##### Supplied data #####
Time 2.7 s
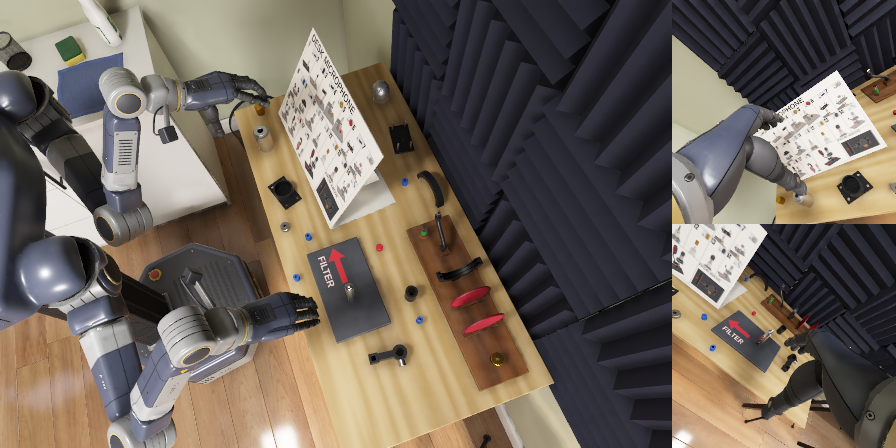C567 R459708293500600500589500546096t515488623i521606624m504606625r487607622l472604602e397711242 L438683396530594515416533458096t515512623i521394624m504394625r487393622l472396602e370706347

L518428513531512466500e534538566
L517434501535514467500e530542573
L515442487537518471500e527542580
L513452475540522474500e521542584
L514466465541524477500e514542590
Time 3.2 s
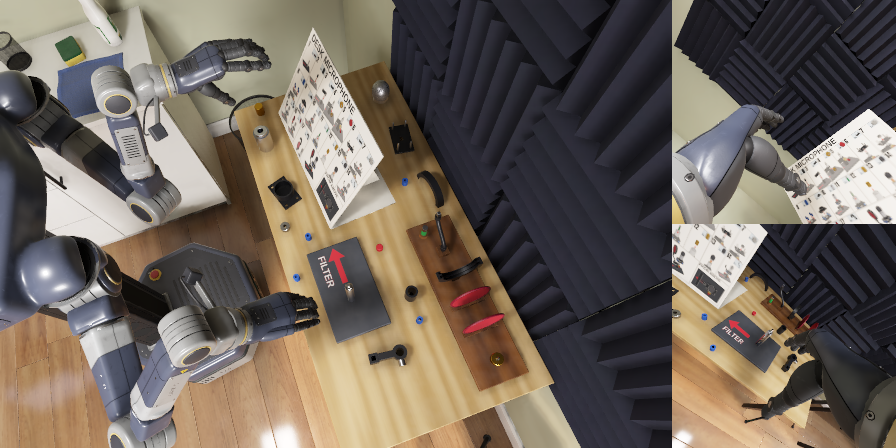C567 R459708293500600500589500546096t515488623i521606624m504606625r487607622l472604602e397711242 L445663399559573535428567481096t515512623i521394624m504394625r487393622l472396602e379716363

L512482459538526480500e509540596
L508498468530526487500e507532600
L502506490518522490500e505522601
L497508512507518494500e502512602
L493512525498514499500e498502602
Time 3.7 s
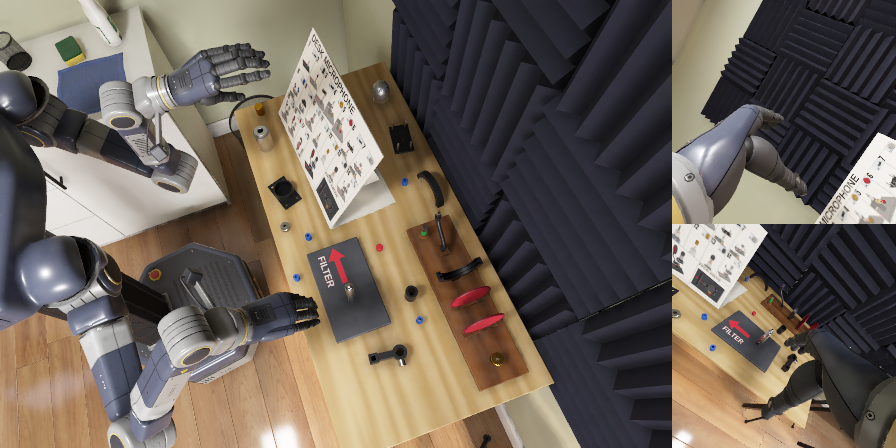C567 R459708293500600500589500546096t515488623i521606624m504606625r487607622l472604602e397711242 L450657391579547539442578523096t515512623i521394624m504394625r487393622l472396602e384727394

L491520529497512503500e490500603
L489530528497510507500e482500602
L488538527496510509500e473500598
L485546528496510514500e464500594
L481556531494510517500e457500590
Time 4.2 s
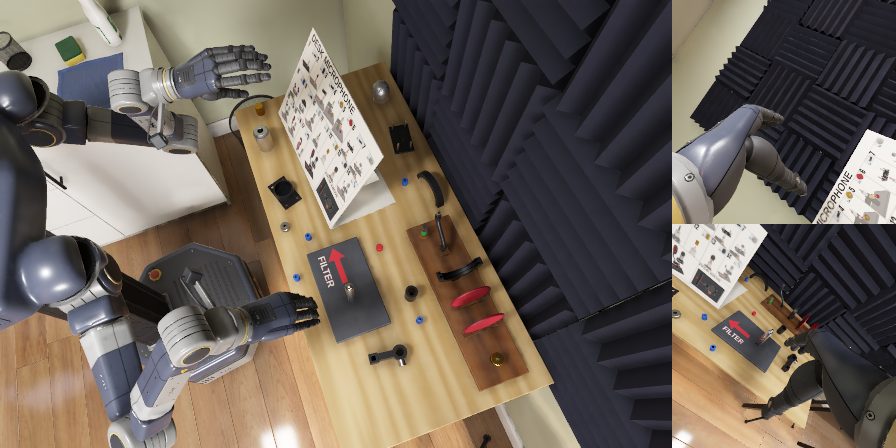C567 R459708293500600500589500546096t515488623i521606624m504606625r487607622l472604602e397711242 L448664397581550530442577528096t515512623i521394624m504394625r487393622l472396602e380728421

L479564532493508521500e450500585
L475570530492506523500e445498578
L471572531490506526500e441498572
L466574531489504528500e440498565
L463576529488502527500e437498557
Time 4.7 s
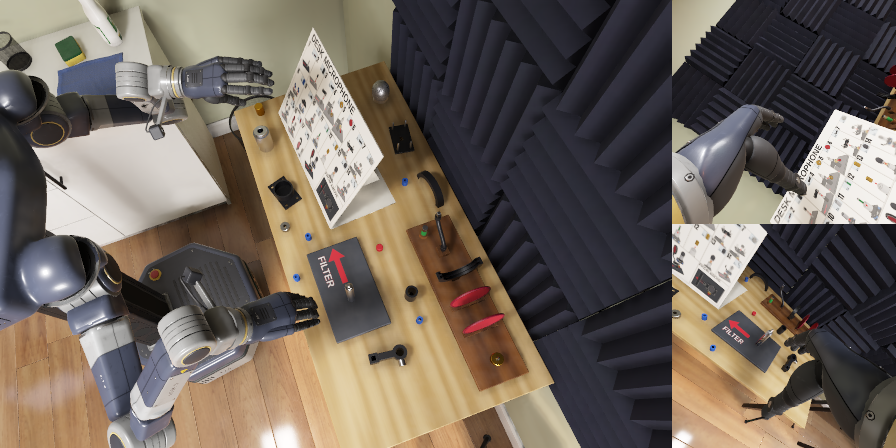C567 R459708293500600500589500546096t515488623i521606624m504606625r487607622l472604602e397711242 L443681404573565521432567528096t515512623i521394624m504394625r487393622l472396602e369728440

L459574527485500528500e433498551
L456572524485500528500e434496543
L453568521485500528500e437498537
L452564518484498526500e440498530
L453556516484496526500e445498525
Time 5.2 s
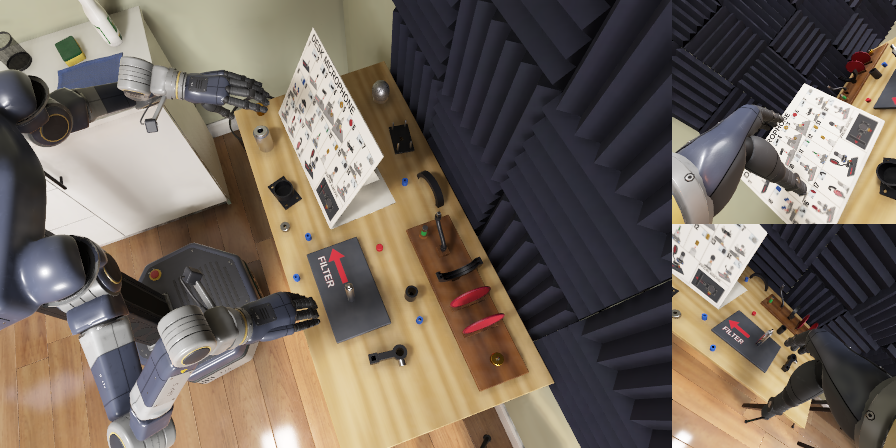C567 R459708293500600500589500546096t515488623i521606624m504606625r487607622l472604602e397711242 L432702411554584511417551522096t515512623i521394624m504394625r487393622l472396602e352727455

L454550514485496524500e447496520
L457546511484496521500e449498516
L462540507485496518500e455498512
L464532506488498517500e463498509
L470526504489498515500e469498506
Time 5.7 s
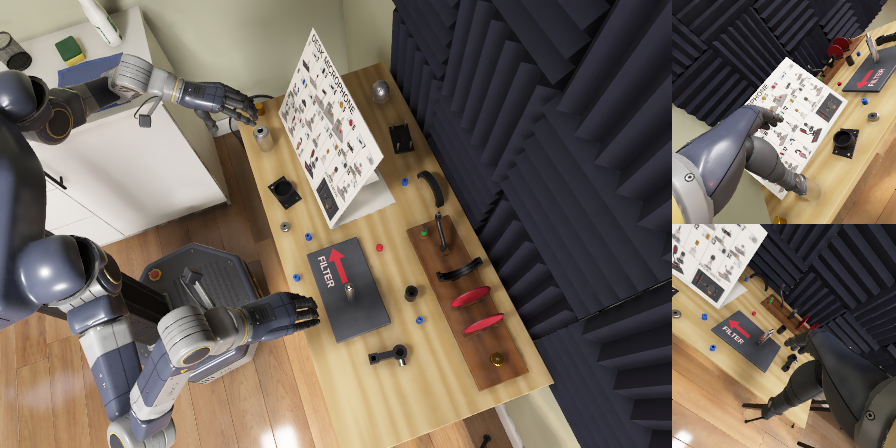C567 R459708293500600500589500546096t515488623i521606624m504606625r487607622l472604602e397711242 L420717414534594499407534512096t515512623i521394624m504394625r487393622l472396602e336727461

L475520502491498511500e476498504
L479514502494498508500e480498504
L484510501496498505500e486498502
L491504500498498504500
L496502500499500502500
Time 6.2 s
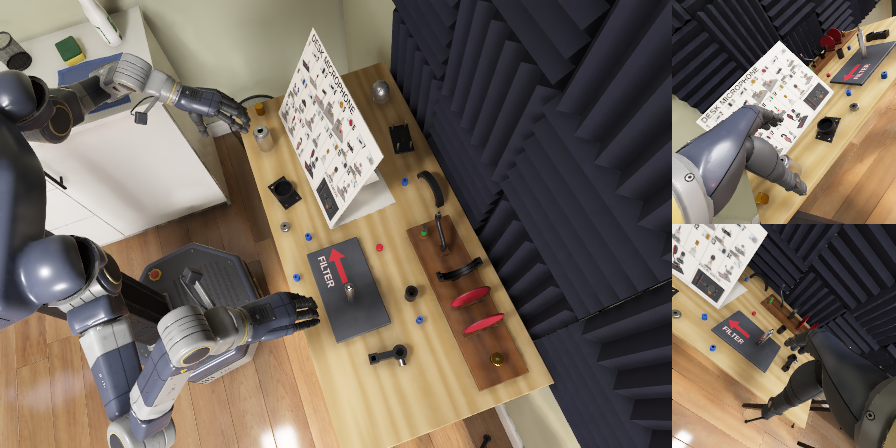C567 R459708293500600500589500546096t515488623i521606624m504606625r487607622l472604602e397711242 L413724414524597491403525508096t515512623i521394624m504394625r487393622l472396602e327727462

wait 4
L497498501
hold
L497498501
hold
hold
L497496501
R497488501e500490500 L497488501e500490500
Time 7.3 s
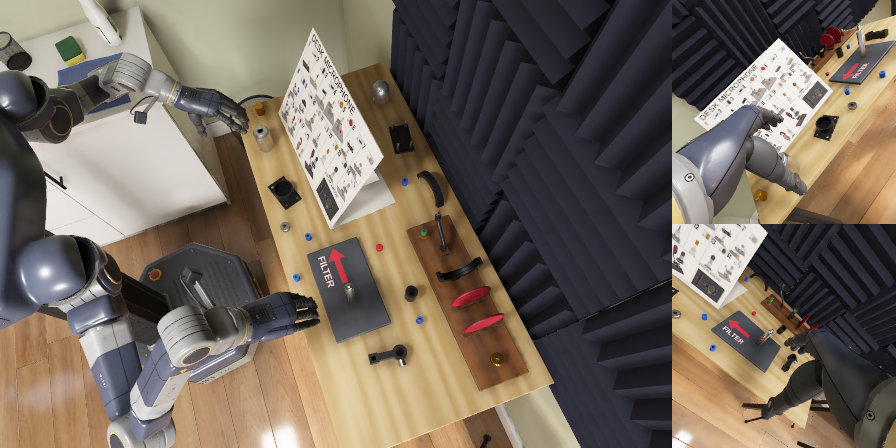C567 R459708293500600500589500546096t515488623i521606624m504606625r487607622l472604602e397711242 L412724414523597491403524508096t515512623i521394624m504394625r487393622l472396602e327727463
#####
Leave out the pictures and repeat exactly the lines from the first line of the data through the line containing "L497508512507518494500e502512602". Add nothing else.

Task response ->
Time 2.7 s
C567 R459708293500600500589500546096t515488623i521606624m504606625r487607622l472604602e397711242 L438683396530594515416533458096t515512623i521394624m504394625r487393622l472396602e370706347

L518428513531512466500e534538566
L517434501535514467500e530542573
L515442487537518471500e527542580
L513452475540522474500e521542584
L514466465541524477500e514542590
Time 3.2 s
C567 R459708293500600500589500546096t515488623i521606624m504606625r487607622l472604602e397711242 L445663399559573535428567481096t515512623i521394624m504394625r487393622l472396602e379716363

L512482459538526480500e509540596
L508498468530526487500e507532600
L502506490518522490500e505522601
L497508512507518494500e502512602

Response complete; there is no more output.